Уже за станицей, у Бирючьего венца, их нагнал Шаховцов. На дрожках-бегунцах за спиной Василия Ильича сидел радостный Петька.
— Батарею шукать? — спросил Павло безразличным голосом.
— Вместе с вами, Павел Лукич.
Донька внимательно оглядела Шаховцова и равнодушно-принялась за семечки, смахивая с губ шелуху ребром ладони. Мостовой кивнул Шаховцову и прикрыл глаза. Сенька сидел печальный.
Золотая Грушка всплыла на горизонте. Тачанка катилась вниз. Сенька провожал глазами каждый куст угрюмой Бирючьей балки, чутко угадывая отдаленный рокот реки. Тяжелые мысли лезли в голову. Ему хотелось вернуть прежнее житье, беззаботные игрища степных ночевок. Горечи детства казались теперь безобидными. Привычный уклад жизни был расшатан новой и небывалой войной… Но разве отличался их тяжелый крестьянский труд от тягостей походов и сражений? Вспомнил Сенька, как надрывно тащили буккер карагодинские и Хомутовские кони. Утоптанная скотом гулевая земля — толока — не поддавалась вспашке. Пришлось отвернуть второй лемех и, недосыпая, ночами подкармливать тягло. Мишка был рад бескорыстной помощи друга. Сколько горячих часов провели они, шепчась под сырыми зипунами.

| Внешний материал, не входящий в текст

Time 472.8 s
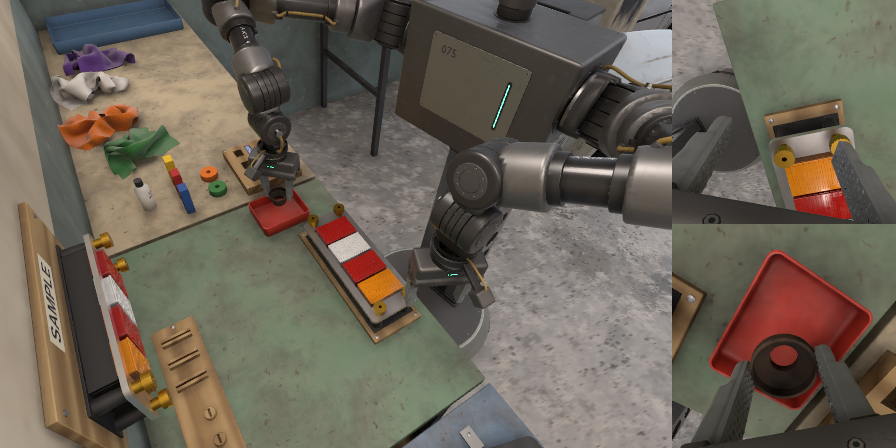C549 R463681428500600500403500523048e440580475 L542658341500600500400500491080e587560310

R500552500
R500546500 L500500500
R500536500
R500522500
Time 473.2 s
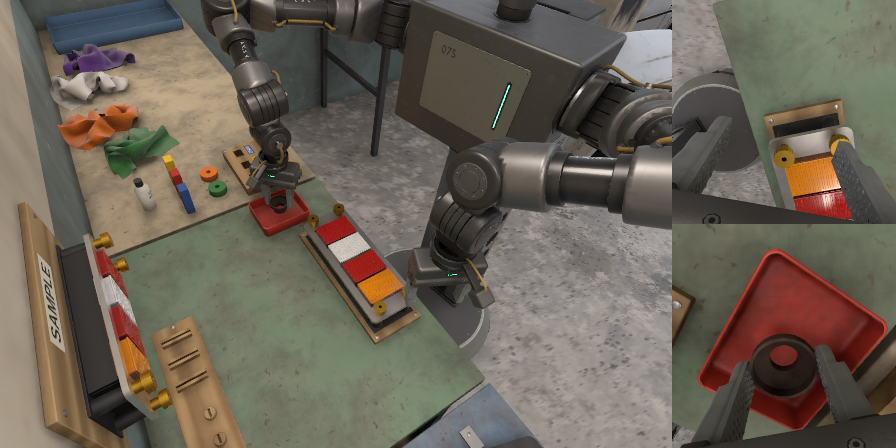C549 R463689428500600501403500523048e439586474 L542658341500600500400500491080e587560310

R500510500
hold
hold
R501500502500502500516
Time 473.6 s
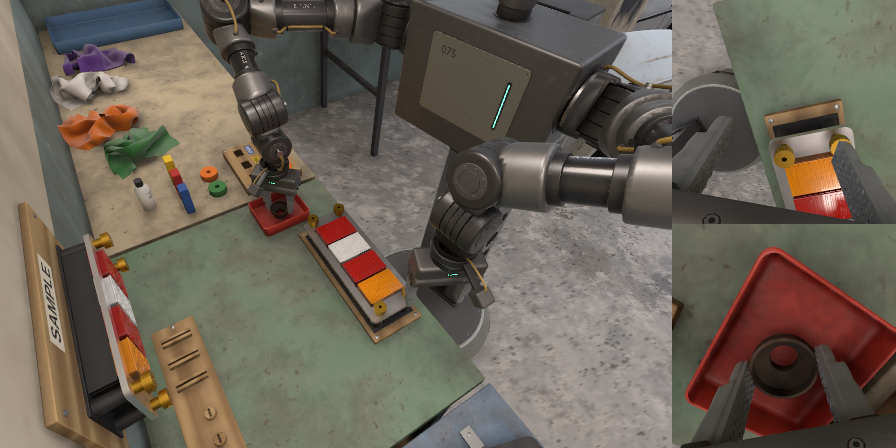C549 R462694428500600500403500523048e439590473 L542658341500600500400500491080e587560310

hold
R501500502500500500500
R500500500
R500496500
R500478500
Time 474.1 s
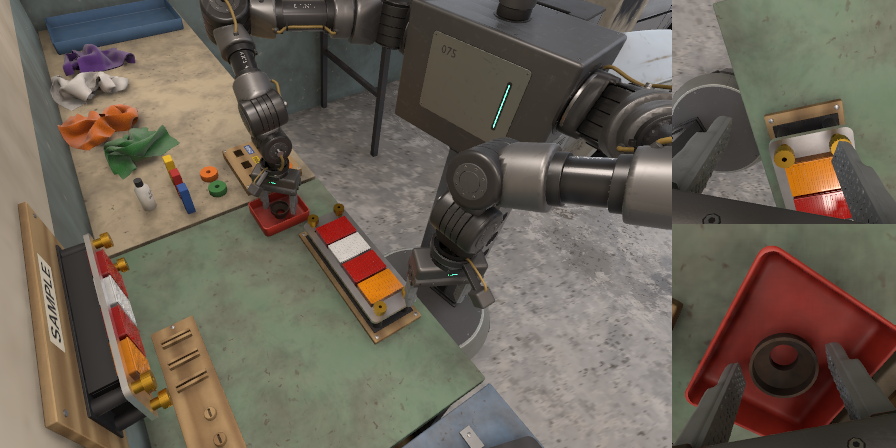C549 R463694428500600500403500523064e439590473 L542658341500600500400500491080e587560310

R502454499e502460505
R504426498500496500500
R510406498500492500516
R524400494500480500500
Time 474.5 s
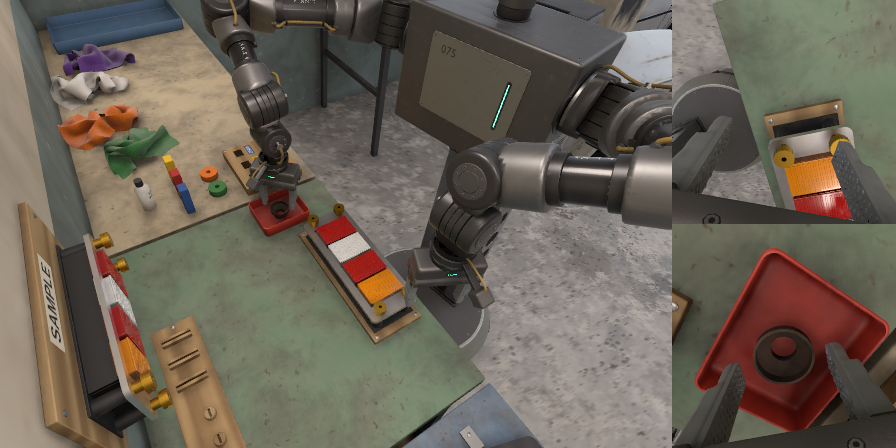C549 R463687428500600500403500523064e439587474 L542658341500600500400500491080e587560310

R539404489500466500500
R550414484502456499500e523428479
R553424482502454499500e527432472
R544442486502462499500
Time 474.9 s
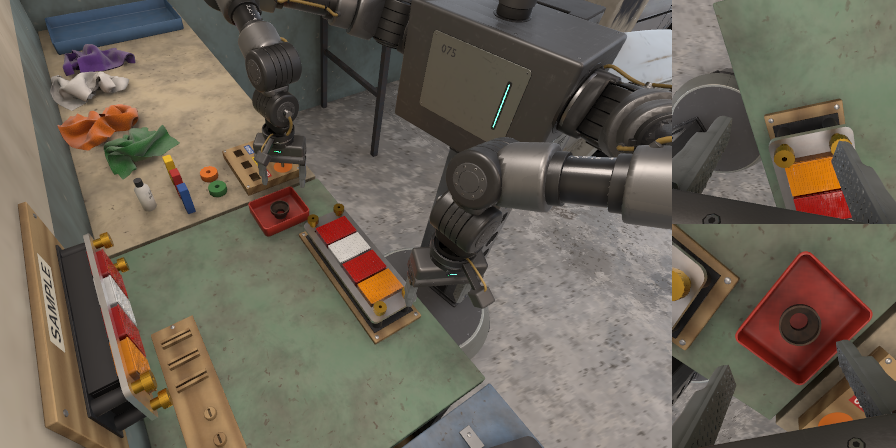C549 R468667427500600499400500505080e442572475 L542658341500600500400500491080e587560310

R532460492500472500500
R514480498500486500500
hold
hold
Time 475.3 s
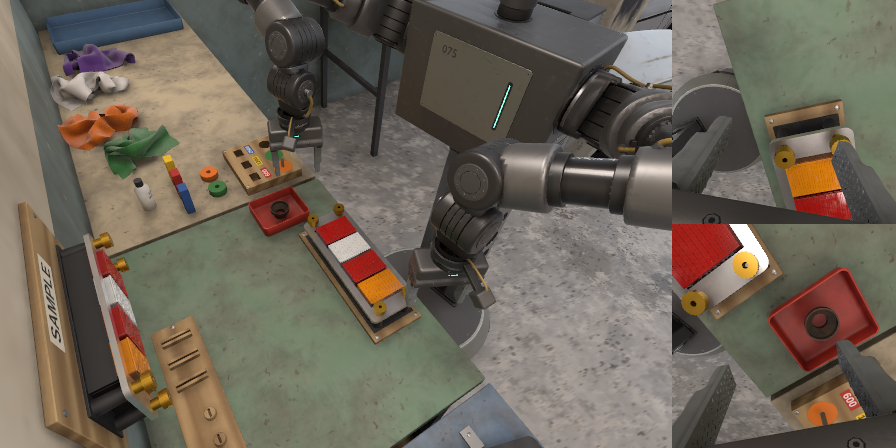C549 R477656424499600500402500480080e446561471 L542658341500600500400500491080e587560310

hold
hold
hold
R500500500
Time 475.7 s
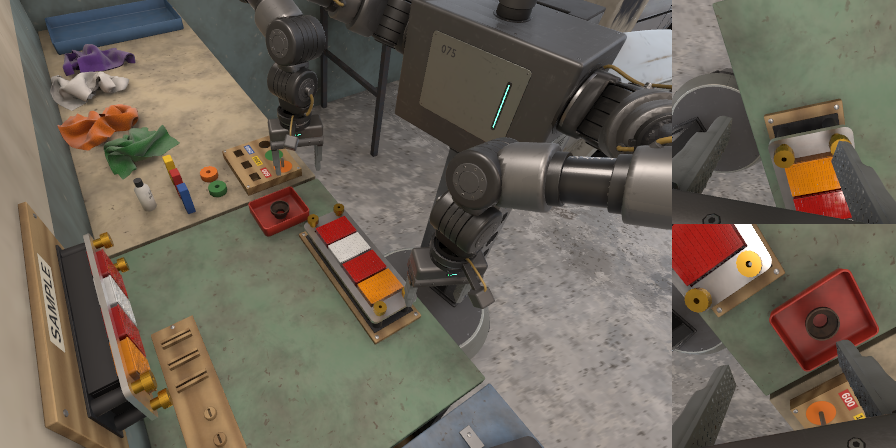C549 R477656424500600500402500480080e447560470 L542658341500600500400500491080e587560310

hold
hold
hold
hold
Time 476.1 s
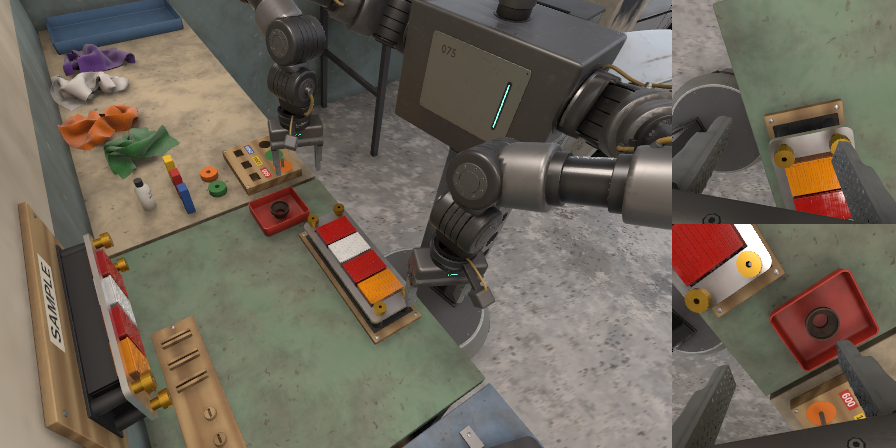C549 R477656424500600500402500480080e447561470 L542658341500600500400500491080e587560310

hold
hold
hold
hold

Недаром опечалился Миша, узнав об отъезде Сеньки.
— Счастливый ты, везде бываешь… воюешь.
У облучка прислонены две винтовки, а в ногах вещевой мешок с бельем и патронами. Возможно, придется опять воевать… Вон сверкает аксайский плуг, и, покачивая сильными рогами, идут красномастные волы. Пого-ныч покрикивает, схватившись за ручки плуга, а в отдалении, у коша, поднимается витой столбик дыма. К табору скачет мальчишка, взмахивая локтями.
ГЛАВА XXI
Узнав о сдаче Екатеринодара войсками кубанского правительства, Корнилов круто свернул к югу. С боями форсировав Кубань и Лабу, пробился в Закубанье, ожидая встретить сочувственное отношение горных казаков и адыгейцев. Кроме того, он предполагал соединиться с частями Филимонова — Покровского. Но из восьмидесяти семи станиц Закубанья восемьдесят пять признали Советы, выслав на борьбу с Корниловым мелкие вооруженные отряды.

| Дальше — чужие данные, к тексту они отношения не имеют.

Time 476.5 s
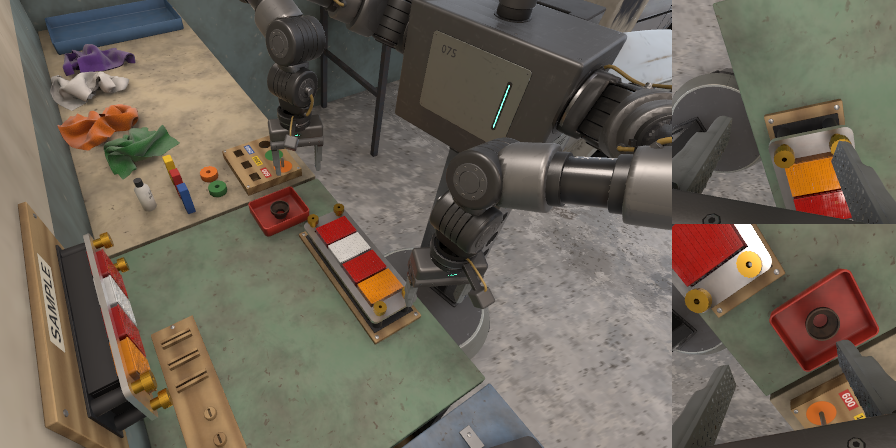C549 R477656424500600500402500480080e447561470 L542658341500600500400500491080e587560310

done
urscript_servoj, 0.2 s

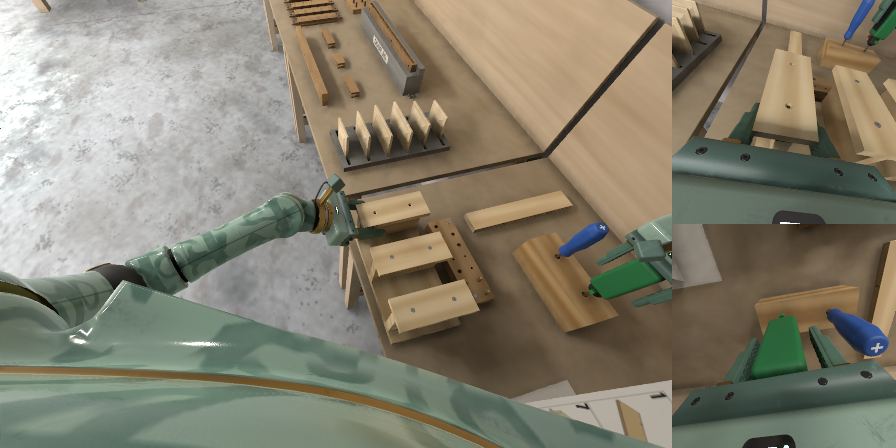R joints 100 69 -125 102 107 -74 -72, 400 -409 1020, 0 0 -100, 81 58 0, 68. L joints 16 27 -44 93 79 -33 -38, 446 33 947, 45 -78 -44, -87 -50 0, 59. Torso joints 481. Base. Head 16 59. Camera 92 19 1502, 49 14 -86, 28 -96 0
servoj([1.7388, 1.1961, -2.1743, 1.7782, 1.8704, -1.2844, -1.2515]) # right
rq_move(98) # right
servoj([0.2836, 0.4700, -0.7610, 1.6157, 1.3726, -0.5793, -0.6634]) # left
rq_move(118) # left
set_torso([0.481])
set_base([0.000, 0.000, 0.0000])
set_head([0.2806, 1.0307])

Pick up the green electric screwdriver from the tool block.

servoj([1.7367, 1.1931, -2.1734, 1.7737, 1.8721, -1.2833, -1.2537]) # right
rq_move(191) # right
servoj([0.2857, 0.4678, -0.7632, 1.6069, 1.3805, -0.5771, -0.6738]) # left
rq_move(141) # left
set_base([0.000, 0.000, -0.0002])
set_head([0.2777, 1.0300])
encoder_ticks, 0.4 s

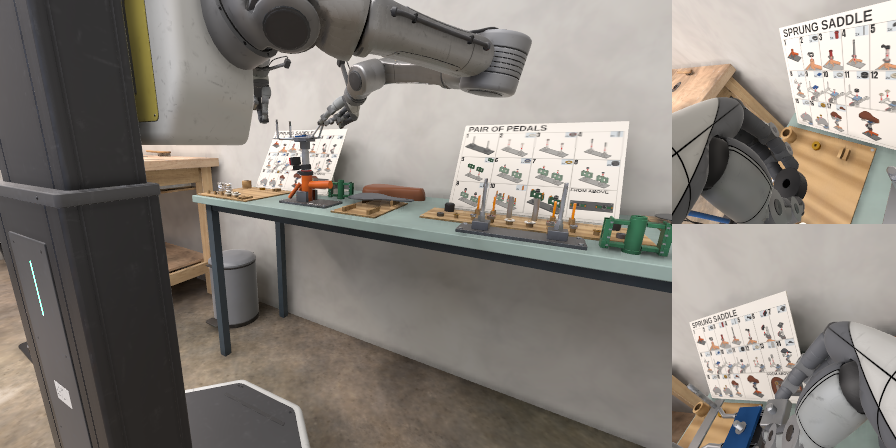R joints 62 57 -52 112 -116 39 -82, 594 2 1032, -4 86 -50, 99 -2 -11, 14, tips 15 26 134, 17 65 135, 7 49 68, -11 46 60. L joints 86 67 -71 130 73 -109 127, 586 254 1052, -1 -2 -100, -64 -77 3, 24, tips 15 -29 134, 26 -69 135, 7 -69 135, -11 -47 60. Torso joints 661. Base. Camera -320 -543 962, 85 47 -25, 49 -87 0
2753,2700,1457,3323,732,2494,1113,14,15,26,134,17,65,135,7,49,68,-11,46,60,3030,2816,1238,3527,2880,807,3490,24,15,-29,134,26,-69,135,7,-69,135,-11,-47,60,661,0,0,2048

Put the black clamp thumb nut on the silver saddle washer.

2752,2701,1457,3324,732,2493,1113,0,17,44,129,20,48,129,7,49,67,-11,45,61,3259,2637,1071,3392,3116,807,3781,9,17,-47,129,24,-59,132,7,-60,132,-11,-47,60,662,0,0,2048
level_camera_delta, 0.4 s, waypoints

Собранная в крепкий вооруженный кулак Добровольческая армия все же с трудом раздвигала мало сплоченные отряды красногвардейцев. Постоянные бои истощали и нервировали белых. На Юге создавалась обстановка рабочего Севера, и подступы к Екатеринодару охранялись так же, как к Питеру.
Отягченный сомнениями, командующий мятежной армией искал моральной поддержки в общении с генералами-единомышленниками.
— Я верю — мы победим, Антон Иванович, — сказал Корнилов Деникину, располагаясь на ночлег в тесной комнатке, — останусь я жив или погибну, запомните одно: нельзя прощать им сегодняшнее, нельзя… Это дурачье, злое и невежественное, должно быть наказано…
Корнилов, не раздеваясь, прилег на рядно, постеленное поверх соломы.
Шинели, кисло попахивая, просыхали у печки. Пришел Неженцев. Корнилов предложил ему присесть. Неженцев подвинул к Деникину котелок.
— Вам, Антон Иванович, и Лавру Георгиевичу, сказал он, — яйца. Еле-еле достали.
Деникин, с трудом стягивая мокрые сапоги, покашливал. Он устал, и по нездорово розоватому лицу разошлись синеватые старческие жилки. Неженцев-помог ему. Деникин поблагодарил, очевидно тронутый услугой.
— Кто в охранении? — спросил он, отставляя подальше сапоги.
— Марков…
— Люди расквартированы?
— Не все. Устроились сносно только юнкера Баров-ского и мои… — Неженцев помялся. — Из-за квартир драка.
— Драка?
— К сожалению, да. Все рыщут в поисках сытых жилищ, но жители сбежали. Провианта нет, холодно, бр-р… — Неженцев пощипал усики, смущенно крякнул. — Мои офицеры экспроприировали две лавчонки… Обнаружили сухари, консервы, рис.
— Ну? — брезгливо протянул Деникин, опасливо поглядывая в сторону задремавшего Корнилова.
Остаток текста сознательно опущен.